48th Annual Conference of the North American Association of Islamic and Muslim Studies (NAAIMS)
About The Event
“Muslim Communities in Europe and North America: Contemporary Developments and Challenges”
Date: September 27, 2019
Venue: Boston University, Boston, MA, USA
Cosponsored by: Institute on Culture, Religion and World Affairs (CURA), Pardee School of Global Studies, Boston University, Boston, MA
Although there have been Muslim communities in Europe since the Middle Ages, they have become a sizable part of the population of modern Western Europe only since the 1960’s, when large numbers began to arrive from Pakistan, the Maghreb, and Turkey to provide much needed labor. When the Asiatic Barred Zone act of 1917 was repealed in 1965, Muslim immigrants began to arrive in the United States, joining existing communities of largely African American converts. In Europe, political opposition to Muslim immigrants arose already in the late 20th century, producing anti-immigrant parties such as France’s National Front.
At the turn of the 21st century, Muslims seeking asylum in Europe and North America due to the destruction brought on by wars in Iraq and Syria, became the driving force behind immigration. According to Pew, the total number of Muslims in Europe in 2010 was around 44 million and growing, while birth rates throughout Europe have fallen well below replacement level. Political and social frictions emerged in many European countries due to these demographic shifts, and full-fledged turmoil erupted starting in 2015 due to the surge refugees fleeing Syria.
Muslim immigration was a top issue in the two countries that took in the lion’s share of refugees: Germany and Sweden.

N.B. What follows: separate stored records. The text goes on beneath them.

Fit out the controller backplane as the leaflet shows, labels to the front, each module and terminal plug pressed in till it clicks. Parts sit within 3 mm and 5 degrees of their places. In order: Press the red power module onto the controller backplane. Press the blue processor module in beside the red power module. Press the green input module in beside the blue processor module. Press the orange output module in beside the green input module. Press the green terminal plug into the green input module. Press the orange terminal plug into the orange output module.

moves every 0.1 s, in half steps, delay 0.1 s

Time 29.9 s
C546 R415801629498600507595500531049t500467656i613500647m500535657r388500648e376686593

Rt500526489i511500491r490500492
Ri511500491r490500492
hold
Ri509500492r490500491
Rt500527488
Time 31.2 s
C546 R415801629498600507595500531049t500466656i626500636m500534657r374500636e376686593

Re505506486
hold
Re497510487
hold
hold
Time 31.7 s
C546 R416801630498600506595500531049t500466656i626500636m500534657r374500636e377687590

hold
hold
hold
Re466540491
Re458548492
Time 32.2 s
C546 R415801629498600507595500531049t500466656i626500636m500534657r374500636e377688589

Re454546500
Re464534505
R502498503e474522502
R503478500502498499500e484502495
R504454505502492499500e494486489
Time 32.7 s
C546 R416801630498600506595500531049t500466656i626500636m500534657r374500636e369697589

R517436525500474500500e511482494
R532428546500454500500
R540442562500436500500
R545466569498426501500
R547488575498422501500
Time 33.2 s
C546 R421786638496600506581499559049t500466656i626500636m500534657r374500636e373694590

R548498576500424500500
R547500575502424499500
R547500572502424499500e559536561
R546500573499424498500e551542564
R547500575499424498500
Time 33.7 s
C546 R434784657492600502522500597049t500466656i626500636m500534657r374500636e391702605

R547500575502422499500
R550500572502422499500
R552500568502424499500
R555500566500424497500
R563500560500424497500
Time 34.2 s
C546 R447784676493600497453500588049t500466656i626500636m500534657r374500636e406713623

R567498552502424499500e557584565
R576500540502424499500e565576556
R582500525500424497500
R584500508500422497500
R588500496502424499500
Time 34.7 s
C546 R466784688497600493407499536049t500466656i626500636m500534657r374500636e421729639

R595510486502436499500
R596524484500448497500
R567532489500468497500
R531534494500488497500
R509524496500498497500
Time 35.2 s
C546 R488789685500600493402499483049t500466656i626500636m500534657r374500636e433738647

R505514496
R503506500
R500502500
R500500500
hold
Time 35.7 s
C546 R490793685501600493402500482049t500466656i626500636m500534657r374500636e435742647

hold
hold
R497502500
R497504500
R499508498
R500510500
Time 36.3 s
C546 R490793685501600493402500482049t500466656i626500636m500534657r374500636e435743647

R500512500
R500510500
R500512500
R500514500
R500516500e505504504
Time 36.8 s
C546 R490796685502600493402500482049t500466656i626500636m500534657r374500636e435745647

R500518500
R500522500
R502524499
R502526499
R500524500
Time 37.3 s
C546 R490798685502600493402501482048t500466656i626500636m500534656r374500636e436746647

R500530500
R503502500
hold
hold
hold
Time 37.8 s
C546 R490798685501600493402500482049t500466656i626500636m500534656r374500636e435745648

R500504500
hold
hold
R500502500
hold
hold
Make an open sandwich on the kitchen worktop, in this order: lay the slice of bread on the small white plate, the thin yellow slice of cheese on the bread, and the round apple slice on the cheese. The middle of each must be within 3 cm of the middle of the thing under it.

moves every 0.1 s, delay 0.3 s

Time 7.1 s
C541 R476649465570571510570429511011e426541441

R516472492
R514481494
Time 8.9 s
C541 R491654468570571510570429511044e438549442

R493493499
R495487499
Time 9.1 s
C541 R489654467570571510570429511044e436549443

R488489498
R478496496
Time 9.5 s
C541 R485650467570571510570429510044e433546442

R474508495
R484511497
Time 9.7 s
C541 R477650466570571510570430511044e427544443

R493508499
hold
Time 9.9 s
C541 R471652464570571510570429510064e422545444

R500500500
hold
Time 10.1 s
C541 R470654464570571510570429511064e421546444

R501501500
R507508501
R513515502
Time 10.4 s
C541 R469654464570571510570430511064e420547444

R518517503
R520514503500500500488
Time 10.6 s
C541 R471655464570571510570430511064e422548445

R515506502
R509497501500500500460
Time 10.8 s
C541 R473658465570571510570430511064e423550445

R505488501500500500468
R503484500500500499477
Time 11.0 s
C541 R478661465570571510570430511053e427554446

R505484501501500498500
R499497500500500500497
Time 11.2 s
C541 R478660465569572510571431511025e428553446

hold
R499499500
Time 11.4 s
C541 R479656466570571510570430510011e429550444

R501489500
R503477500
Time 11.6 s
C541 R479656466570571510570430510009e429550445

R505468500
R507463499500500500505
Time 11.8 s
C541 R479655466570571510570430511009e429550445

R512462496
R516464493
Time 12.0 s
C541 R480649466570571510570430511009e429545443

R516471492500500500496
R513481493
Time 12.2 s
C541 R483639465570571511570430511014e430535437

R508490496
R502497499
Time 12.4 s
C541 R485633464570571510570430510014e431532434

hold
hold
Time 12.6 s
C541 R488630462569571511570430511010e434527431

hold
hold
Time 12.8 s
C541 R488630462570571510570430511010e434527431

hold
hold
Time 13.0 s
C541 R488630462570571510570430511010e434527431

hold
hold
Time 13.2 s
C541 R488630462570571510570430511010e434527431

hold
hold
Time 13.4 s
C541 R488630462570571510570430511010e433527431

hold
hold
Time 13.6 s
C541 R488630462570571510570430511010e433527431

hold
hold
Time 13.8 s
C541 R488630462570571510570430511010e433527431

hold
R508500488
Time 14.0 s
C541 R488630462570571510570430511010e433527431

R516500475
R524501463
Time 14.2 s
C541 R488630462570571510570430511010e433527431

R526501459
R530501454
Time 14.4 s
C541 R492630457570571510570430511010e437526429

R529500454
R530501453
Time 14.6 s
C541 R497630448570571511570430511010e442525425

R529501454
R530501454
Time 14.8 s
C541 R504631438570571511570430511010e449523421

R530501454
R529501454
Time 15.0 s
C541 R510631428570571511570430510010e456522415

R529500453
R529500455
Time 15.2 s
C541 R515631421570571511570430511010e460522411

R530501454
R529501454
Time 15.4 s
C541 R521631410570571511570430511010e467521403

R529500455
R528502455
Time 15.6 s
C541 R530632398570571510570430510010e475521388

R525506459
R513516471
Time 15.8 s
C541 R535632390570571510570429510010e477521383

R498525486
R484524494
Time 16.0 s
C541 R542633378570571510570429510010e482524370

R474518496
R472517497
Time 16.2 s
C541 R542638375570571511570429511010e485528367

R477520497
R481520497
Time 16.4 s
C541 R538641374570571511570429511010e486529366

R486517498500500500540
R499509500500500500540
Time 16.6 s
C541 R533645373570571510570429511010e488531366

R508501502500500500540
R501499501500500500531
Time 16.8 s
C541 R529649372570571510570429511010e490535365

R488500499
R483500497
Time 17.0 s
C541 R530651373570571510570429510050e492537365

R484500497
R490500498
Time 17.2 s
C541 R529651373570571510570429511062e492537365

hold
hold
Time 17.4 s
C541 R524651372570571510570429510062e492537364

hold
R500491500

In 2017, the anti-immigrant Alternative for Germany party became the first political party to the right of the Christian Democrats to win seats in parliament since the Second World War. In September 2018, the anti-immigrant Sweden Democrats came in third in national elections with 17.5% of the vote.
In other countries, including the United States, anti-Muslim sentiment has fueled the rise of populist politicians, including in countries of Eastern Europe that have accepted next to no refugees. Throughout Europe and the United States, campaigns against “sharia law” have become common, as have unsubstantiated allegations that Muslim neighborhoods in major European cities have become “no-go zones.” Denmark has recently passed harsh laws that include mandating 30 hours per week of pre-school for immigrants for the sake of fostering Danish values. Many native Europeans fear that Muslim immigrants are intent on Islamizing Europe rather than integrating. Many Muslims in Europe, both native born and immigrants, fear that they will never be accepted as equal citizens even if they do integrate.